En tète le plus hardi, fillettes vigourettes et garçons bons lurons, vous venez dans le château, riant, courant, sautant; puis le pas est timide, la voix baisse... Dans ce recoin grimace une figure; à cette voûte grimpe une statue informe, à la barbe de toile d'araignée... Vous marchez, l'œil au guet, l'oreille inquiète. Un cri part: toute la troupe s'envole, en tête le plus hardi.
Saluez, saluez donc Jean de Talaru! C'est l'Homme de Cordes. Vous l'avez vu: il est grand comme Charlemagne; son habit est de cordes et de mailles d'acier tordu; il a des gantelets de cuir, des bottes de fer! Ah! Dieu! quel cheval doit-il monter, avec ses éperons dont la molette forme une étoile de lames de couteaux! Son casque est fêlé; de son armure disloquée, à travers les mailles, il sort du sang! De temps en temps, il vient faire remue- ménage au château; sans bouger de mon fauteuil, je l'aperçois : il est là, quand je touche paperasses et parchemins, vieux titres rongés des vers; il apparait à travers la poussière; au bruit des feuillets, il arrive...

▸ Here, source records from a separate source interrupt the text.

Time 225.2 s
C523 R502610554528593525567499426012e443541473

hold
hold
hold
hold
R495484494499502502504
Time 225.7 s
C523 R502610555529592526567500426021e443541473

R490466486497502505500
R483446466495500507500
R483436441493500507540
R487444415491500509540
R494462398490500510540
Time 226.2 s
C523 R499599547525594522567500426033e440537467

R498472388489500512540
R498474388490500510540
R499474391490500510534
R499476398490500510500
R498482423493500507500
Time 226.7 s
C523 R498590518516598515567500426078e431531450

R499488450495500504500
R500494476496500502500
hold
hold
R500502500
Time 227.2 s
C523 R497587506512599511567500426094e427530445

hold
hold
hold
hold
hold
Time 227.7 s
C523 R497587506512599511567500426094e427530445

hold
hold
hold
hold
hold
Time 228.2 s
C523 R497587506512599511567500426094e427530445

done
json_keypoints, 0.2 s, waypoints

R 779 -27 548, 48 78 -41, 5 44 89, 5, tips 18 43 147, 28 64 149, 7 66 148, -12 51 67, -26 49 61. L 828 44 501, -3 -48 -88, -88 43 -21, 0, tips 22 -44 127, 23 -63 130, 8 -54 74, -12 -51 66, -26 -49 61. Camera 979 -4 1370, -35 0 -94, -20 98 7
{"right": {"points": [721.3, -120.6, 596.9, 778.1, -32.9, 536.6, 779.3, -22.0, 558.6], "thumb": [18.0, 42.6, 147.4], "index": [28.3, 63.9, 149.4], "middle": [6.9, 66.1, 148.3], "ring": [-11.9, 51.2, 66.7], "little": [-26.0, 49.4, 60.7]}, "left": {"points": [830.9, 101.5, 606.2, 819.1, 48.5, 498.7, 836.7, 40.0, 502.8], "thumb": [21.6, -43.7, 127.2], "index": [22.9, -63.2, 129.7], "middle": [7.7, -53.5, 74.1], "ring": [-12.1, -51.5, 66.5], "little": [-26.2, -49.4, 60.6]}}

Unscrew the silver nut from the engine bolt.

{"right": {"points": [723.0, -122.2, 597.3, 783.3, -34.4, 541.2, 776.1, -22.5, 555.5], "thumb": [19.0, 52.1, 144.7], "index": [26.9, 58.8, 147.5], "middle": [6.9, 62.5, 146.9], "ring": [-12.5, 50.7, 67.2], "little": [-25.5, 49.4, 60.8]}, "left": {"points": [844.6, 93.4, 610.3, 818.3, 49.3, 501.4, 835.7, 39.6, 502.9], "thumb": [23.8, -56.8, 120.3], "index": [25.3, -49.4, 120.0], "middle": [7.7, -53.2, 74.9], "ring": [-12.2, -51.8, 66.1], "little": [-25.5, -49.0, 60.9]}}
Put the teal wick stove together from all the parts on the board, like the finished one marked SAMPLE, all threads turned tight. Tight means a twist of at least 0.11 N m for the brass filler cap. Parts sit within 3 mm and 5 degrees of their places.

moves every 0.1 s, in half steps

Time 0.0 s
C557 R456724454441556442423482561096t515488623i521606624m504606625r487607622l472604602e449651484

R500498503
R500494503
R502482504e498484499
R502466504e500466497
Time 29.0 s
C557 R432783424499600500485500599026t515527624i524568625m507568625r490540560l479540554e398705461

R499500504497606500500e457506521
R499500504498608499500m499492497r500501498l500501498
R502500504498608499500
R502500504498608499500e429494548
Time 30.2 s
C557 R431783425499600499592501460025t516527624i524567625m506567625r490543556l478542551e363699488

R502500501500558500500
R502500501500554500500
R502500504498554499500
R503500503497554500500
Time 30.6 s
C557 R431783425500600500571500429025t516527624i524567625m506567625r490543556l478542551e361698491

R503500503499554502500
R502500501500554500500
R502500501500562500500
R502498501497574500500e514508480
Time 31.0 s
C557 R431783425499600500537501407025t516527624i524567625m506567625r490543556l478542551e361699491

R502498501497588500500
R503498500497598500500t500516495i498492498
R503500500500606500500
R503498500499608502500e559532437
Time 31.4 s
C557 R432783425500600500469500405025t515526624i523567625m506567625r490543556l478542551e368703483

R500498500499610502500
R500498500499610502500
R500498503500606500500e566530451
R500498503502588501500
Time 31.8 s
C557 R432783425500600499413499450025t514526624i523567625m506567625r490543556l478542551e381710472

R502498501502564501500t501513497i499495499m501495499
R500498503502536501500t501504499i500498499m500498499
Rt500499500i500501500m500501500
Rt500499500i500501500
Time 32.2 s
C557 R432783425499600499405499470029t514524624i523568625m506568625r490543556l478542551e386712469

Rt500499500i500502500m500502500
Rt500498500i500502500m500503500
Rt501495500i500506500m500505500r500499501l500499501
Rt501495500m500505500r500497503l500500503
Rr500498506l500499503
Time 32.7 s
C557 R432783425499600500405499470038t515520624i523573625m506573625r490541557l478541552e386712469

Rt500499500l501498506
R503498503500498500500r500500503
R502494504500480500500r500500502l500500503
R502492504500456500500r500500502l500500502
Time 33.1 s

Quand la nuit a fermé, de son aile de chauvesouris, la fenêtre à croix de pierre, tout fait silence entre ces murs épais de huit pieds, sous ses lambris de chêne noir. Tout à coup la boiserie craque de bas en haut; tout à coup, sans qu'un souffle de vent frémisse, la tapisserie tremble, comme la peau d'un coursier sous la mouche qui le pique... Derrière la toile peinte, l'Homme de Cordes se glisse; il met sa prunelle à la prunelle des guerriers en image; il monte sur le cheval de Troie, du ventre duquel sortent de petits soldats, sous son éperon tranchant; il saisit le sabre du géant Goliath et s'escrime contre la muraille... Saluez, saluez donc Jean de Talaru!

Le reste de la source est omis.